Updated October 2023
Crispy and Spicy Chicken Wings Recipe
If you’re on the hunt for the ultimate game day snack or a mouthwatering appetizer, look no further. These crispy and Spicy Chicken Wings are bound to take your taste buds on a flavorful journey. Baked until crispy and coated in a sticky and flavorful Asian-inspired sauce, these wings are a perfect balance of crispy, tender, and just the right amount of spiciness.

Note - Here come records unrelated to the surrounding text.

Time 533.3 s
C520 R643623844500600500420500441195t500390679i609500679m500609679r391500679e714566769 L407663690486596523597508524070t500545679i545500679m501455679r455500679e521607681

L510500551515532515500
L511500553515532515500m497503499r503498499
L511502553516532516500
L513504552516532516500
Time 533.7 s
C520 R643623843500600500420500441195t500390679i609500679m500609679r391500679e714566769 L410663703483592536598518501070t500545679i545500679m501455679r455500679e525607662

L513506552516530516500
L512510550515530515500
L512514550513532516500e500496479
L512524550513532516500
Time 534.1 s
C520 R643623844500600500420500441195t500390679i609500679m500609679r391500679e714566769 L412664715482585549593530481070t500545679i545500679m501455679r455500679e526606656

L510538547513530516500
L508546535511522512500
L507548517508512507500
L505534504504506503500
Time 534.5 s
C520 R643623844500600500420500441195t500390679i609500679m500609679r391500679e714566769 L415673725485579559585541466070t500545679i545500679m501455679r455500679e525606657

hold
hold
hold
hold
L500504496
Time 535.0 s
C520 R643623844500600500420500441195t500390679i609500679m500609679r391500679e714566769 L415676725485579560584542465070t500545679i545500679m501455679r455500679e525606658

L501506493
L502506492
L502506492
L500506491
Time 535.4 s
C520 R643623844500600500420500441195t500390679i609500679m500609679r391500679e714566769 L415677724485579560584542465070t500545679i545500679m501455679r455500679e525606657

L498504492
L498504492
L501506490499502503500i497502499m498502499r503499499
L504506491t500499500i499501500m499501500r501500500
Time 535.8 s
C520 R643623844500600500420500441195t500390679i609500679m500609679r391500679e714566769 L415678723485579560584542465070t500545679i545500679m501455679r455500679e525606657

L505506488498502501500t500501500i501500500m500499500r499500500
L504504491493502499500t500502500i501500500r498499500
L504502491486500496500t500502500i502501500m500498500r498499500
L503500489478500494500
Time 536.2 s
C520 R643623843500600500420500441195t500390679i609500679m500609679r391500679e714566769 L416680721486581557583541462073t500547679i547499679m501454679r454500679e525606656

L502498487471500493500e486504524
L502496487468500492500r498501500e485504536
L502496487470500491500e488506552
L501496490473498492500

Whether you’re serving them up as a party snack or enjoying them as a family meal, these spicy Thai chicken wings are bound to be a hit. Not only are these wings full of delicious flavor, but they’re also customizable to suit various dietary needs. And the best part is, whether you’re gluten-free, dairy-free or looking for a lower-sugar option, this crispy chicken wing recipe has you in mind.
Ingredients You’ll Need
Here’s a breakdown of the ingredients and why they are used:
- 6 chicken wings, drumettes & wingettes separated: These are the star of the show, providing succulent and juicy meat for your wings.
Coating:
- Superfine blanched almond flour: Creates a gluten-free, low-carb coating for that perfect crunch. Feel free to substitute with gluten-free oat flour, gluten-free 1-to-1 baking flour, or all-purpose flour if you prefer.
- Sea salt: Enhances the flavor of the coating.
- Black pepper: Adds a subtle kick of heat.
- Coconut aminos: Infuses a delightful umami flavor while keeping the recipe gluten-free. You can substitute with gluten-free tamari or low-sodium soy sauce if gluten isn’t a concern.
Sauce:
- Garlic: Provides a fragrant and savory aroma.
- Honey: Adds a touch of sweetness to balance out the heat. You can also use vegan honey, maple syrup, sugar-free maple syrup or allulose for a lower-sugar / lower carb / keto option. Omit to make this recipe Whole30 friendly.
- Coconut vinegar or rice vinegar: Offers a tangy contrast to the heat and sweetness.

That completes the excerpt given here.